I hope there is wind on their sails to enact comprehensive climate regulation. It doesn't have to be bad for business, but it can't be business as usual. It needs to concretely bend down the curve, because low carbon ETFs could go up 10 times in the next five years and rise concomitant with greenhouse gas emissions because there is no demonstrable link between the two.

There is room to create private vehicles that demonstratively show they're creating impact that would not have otherwise occurred and the onus should be on measuring it rigorously.  But it can’t be marketed as making more change than it is in reality because that creates a placebo effect where people invest in private equity funds to fight these problems and are less likely to then call their congressmen and ask for a price on carbon. For public markets products, they can market value alignment, but they cannot imply that it's actually affecting the problem. That's going to have to come from government action.
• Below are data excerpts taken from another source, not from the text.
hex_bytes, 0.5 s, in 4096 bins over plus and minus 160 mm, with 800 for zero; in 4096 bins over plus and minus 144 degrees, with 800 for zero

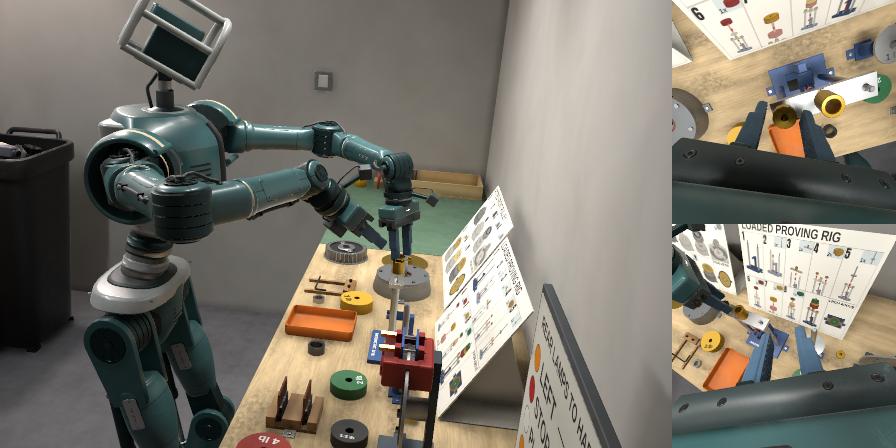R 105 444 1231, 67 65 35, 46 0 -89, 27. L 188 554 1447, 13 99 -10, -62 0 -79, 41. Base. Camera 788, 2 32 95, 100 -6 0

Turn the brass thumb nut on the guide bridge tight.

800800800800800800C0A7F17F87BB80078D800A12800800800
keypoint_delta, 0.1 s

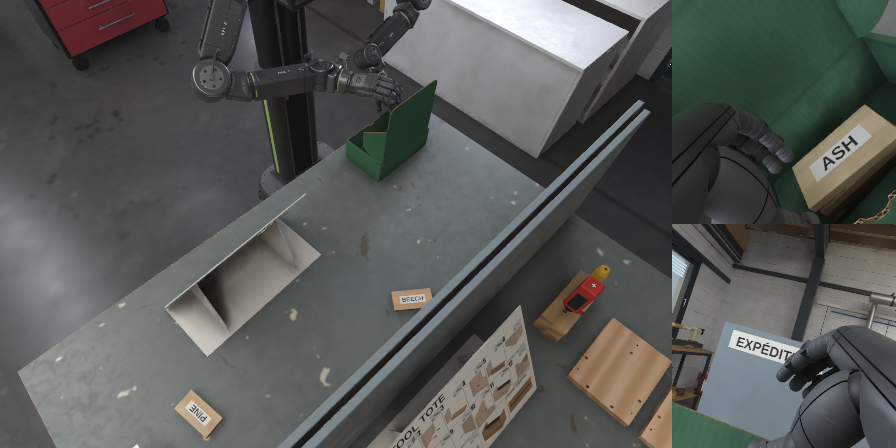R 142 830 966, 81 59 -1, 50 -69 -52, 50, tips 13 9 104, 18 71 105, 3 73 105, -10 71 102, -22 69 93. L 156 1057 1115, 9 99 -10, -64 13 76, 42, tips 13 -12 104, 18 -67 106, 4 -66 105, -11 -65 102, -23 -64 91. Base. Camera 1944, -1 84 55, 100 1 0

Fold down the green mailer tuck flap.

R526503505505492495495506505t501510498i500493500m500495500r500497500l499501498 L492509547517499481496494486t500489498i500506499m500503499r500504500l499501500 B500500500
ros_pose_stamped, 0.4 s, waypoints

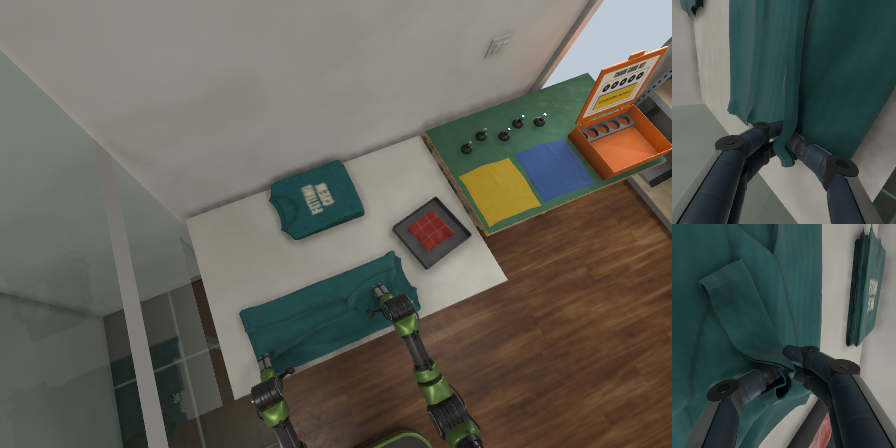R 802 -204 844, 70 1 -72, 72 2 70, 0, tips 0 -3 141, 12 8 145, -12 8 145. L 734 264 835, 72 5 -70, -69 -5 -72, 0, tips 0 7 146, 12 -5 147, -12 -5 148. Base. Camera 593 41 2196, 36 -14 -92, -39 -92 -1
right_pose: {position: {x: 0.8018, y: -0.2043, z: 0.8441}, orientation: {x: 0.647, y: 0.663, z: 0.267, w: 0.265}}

What changes would you most like to see enacted?

Forget the financial services space, I would like strong rule changes on how companies operate, the actual underlying emitters. You need to change the incentives and if you do that effectively you don't need to do much on Wall Street, because it's a capital allocation machine and all they care about is chasing yield and profitability. That would lead capital to more responsible businesses and business incentives will change because they're actually getting dinged for the negative things they're doing to the world. 

That being said, it's a good trend to have a set of products that are leaning in that direction, because they’re going to encourage greater data and transparency. I do think that measurement helps and as ESG funds do better people will invest more money. That becomes a virtuous cycle, but it's not gonna happen without real change. On the Wall Street side if there isn’t more strict regulation on ESG claims it will lead to greenwashing because the incentives is to just take what you're already doing and slap a green label on it.